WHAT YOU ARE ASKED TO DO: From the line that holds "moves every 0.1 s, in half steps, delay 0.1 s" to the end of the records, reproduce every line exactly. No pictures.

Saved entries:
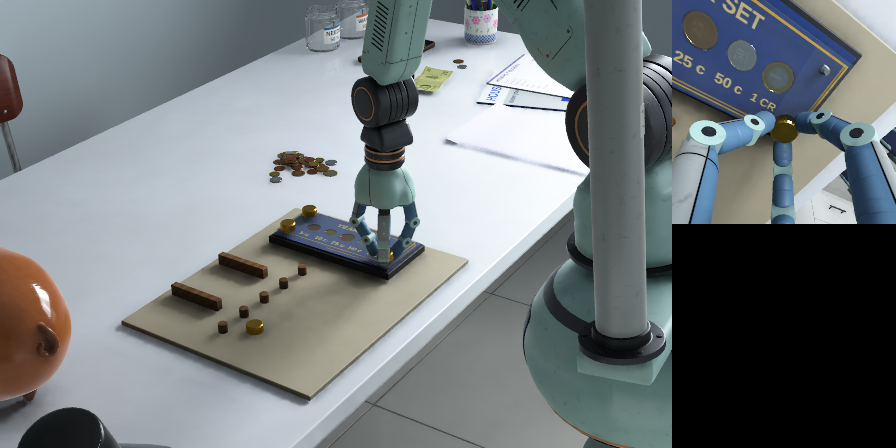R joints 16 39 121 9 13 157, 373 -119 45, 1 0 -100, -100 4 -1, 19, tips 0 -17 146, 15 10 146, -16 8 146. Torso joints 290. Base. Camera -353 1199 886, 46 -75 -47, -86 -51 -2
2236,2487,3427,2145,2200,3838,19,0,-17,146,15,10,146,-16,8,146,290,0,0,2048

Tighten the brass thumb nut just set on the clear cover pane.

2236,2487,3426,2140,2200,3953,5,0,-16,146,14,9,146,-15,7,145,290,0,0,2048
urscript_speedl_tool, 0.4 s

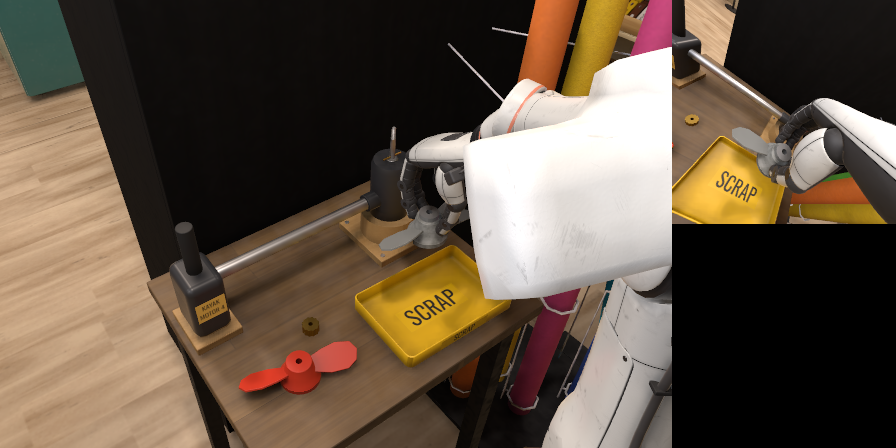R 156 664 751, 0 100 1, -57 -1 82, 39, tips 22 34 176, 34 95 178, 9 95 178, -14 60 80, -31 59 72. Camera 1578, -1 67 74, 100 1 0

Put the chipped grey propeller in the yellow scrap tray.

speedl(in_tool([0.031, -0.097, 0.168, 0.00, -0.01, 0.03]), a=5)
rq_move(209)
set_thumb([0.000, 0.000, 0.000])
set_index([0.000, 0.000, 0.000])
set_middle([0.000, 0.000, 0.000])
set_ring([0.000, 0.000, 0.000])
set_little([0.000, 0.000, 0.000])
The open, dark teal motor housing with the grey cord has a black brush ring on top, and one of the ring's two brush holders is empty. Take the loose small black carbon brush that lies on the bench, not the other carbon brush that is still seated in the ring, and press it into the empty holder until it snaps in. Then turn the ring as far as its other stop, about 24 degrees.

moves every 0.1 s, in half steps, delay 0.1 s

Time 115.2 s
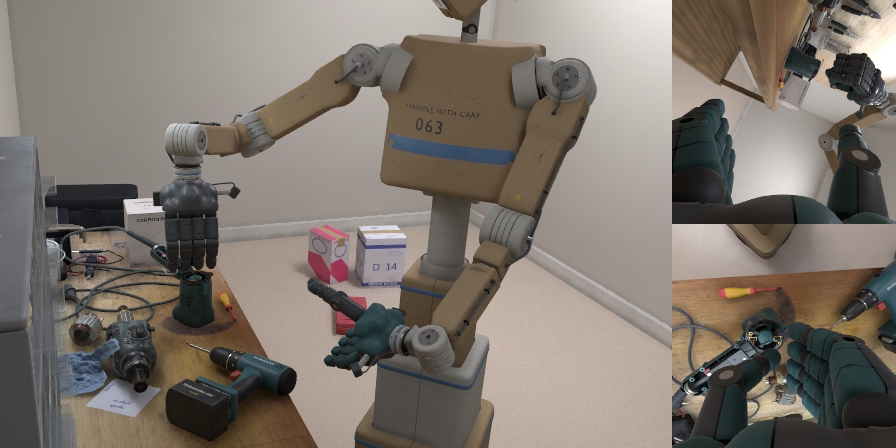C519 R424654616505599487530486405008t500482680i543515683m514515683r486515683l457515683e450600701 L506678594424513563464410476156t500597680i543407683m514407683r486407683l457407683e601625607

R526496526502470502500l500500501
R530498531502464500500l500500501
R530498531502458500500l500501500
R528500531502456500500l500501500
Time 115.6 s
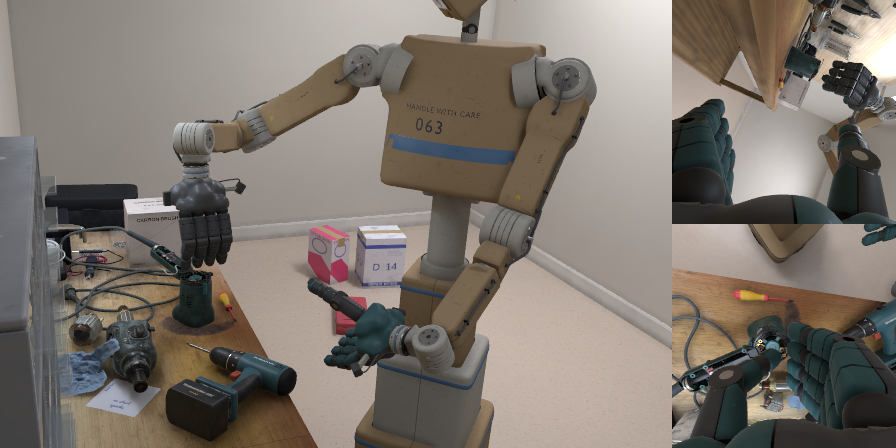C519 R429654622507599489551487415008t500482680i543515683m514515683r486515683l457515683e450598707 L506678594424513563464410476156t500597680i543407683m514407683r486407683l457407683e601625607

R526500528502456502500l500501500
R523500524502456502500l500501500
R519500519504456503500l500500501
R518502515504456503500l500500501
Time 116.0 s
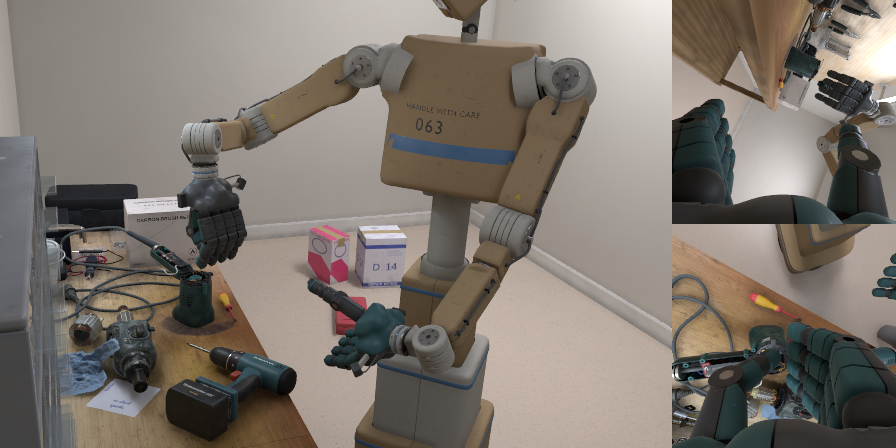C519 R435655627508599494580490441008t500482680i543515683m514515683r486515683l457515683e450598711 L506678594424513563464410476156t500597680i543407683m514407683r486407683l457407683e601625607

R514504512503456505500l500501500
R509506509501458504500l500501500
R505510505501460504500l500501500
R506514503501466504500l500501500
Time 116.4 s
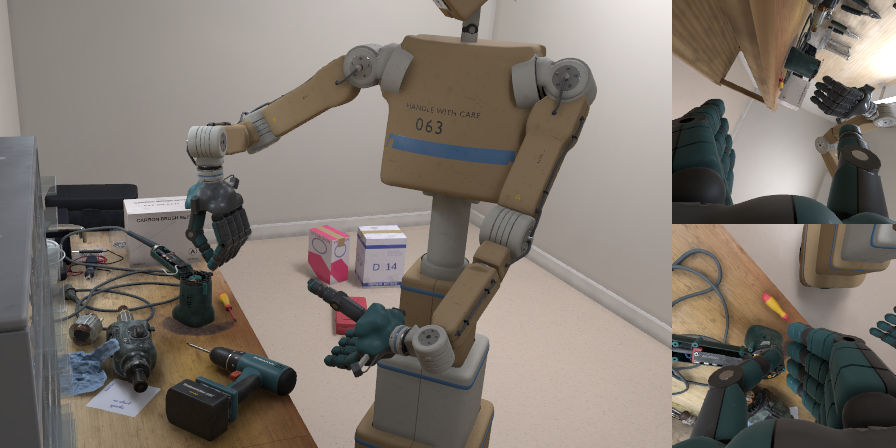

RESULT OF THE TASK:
moves every 0.1 s, in half steps, delay 0.1 s

Time 115.2 s
C519 R424654616505599487530486405008t500482680i543515683m514515683r486515683l457515683e450600701 L506678594424513563464410476156t500597680i543407683m514407683r486407683l457407683e601625607

R526496526502470502500l500500501
R530498531502464500500l500500501
R530498531502458500500l500501500
R528500531502456500500l500501500
Time 115.6 s
C519 R429654622507599489551487415008t500482680i543515683m514515683r486515683l457515683e450598707 L506678594424513563464410476156t500597680i543407683m514407683r486407683l457407683e601625607

R526500528502456502500l500501500
R523500524502456502500l500501500
R519500519504456503500l500500501
R518502515504456503500l500500501
Time 116.0 s
C519 R435655627508599494580490441008t500482680i543515683m514515683r486515683l457515683e450598711 L506678594424513563464410476156t500597680i543407683m514407683r486407683l457407683e601625607

R514504512503456505500l500501500
R509506509501458504500l500501500
R505510505501460504500l500501500
R506514503501466504500l500501500
Time 116.4 s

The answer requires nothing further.